Compensation of Externally Managed Issuers: The updated “Problematic Pay Practice” policy provides that an externally managed issuer’s failure to provide sufficient disclosure for shareholders to reasonably assess the compensation practices and payments made to executive officers on the part of the external manager will be deemed a problematic pay practice, and will generally warrant a recommendation to vote against the issuer’s “say-on-pay” proposal.

For a complete overview of the 2016 updates to ISS’s proxy voting guidelines, click here. ISS also recently updated both its Equity Plan Scorecard frequently asked questions (FAQs) and QuickScore 3.0. The updated 2016 US Equity Plan Scorecard FAQs, effective for meetings on or after February 1, 2016, can be found here, and QuickScore 3.0 can be found here.

Glass Lewis

Significant policy updates to Glass Lewis’s 2016 proxy season guidelines include:

Conflicting Management and Shareholder Proposals: Going forward, Glass Lewis will consider the following factors when it is analyzing and determining whether to support conflicting management and shareholder proposals: (1) the nature of the underlying issue; (2) the benefit to the shareholders from implementation of the proposal; (3) the materiality of the differences between the management and shareholder proposals; (4) the appropriateness of the provisions in light of the company’s shareholder base, corporate structure and other relevant circumstances; and (5) a company’s overall governance profile and, specifically, its responsiveness to previous shareholder proposals and its adoption of “progressive” shareholder rights provisions.

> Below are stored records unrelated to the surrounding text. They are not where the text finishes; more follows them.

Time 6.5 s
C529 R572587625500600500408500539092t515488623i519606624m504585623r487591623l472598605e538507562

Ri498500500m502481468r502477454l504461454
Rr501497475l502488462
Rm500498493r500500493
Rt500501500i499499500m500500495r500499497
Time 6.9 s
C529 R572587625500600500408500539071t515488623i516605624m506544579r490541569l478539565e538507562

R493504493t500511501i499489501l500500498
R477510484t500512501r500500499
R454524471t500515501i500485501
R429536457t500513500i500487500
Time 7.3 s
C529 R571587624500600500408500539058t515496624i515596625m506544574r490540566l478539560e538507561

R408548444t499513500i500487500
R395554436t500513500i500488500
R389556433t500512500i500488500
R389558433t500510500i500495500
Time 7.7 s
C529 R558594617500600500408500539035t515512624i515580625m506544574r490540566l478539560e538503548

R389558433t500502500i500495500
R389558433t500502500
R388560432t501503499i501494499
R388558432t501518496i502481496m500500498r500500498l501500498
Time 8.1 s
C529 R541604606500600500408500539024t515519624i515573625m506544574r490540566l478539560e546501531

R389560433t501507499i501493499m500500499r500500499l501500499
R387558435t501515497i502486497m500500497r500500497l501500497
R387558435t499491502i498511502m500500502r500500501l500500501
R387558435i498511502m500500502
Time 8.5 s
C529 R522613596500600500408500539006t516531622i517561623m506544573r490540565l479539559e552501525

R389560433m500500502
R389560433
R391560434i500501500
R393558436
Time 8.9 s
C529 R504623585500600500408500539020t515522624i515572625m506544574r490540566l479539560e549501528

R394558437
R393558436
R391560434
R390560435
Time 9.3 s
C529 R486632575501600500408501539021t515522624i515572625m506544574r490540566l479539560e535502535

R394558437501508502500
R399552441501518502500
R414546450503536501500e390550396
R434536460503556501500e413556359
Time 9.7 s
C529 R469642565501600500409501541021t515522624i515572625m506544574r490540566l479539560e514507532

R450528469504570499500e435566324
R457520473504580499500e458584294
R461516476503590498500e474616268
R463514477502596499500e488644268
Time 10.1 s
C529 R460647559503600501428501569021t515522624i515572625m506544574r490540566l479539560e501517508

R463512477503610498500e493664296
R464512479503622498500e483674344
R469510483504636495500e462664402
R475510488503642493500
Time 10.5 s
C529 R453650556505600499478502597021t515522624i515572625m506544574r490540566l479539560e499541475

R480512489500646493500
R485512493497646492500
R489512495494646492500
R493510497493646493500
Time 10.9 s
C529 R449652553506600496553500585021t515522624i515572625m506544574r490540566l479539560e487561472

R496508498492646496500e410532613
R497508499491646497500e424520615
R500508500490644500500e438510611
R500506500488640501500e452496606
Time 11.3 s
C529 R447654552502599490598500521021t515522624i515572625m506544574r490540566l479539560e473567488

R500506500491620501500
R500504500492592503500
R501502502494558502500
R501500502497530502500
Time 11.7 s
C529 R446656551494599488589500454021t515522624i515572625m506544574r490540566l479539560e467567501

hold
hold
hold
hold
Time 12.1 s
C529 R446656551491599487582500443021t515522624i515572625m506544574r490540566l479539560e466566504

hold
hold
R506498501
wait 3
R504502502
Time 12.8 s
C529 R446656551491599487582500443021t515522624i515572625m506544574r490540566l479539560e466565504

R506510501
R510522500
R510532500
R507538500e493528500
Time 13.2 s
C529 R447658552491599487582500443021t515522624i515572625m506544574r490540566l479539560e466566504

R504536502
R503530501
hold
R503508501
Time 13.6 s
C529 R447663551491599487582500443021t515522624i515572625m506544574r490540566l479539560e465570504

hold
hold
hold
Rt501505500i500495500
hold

Exclusive Forum Provisions: Glass Lewis will no longer automatically recommend a “withhold” vote against the chairman of the nominating and corporate governance committee of a company that adopts exclusive forum provisions in connection with its initial public offering. Instead Glass Lewis will weigh exclusive forum provisions in a newly public company’s governing documents with other provisions that Glass Lewis believes unduly limit shareholder rights (e.g., supermajority vote requirements, classified board and/or a fee shifting bylaw). Glass Lewis will continue, however, to recommend voting against the chairman of the nominating and corporate governance committee when a company adopts an exclusive forum provision without shareholder approval outside of an IPO, merger or spin-off.

Nominating Committee Performance: Glass Lewis may consider recommending shareholders vote against the chair of the nominating committee where the board’s failure to ensure the board has directors with relevant experience––either through periodic director assessment or board refreshment––has contributed to a company’s poor performance. Notably, Glass Lewis does not define “poor performance.”

Overboarding: Beginning in 2017, consistent with ISS’s policy update described above, Glass Lewis will generally recommend voting against (1) any director who serves on more than five public company boards and (2) any executive officer of a public company who serves on a total of more than two public company boards. Like ISS, during 2016, Glass Lewis may note a concern where a director serves on (x) more than five total boards for directors who are not also executives, and (y) more than two boards for a director who serves as an executive officer of a public company.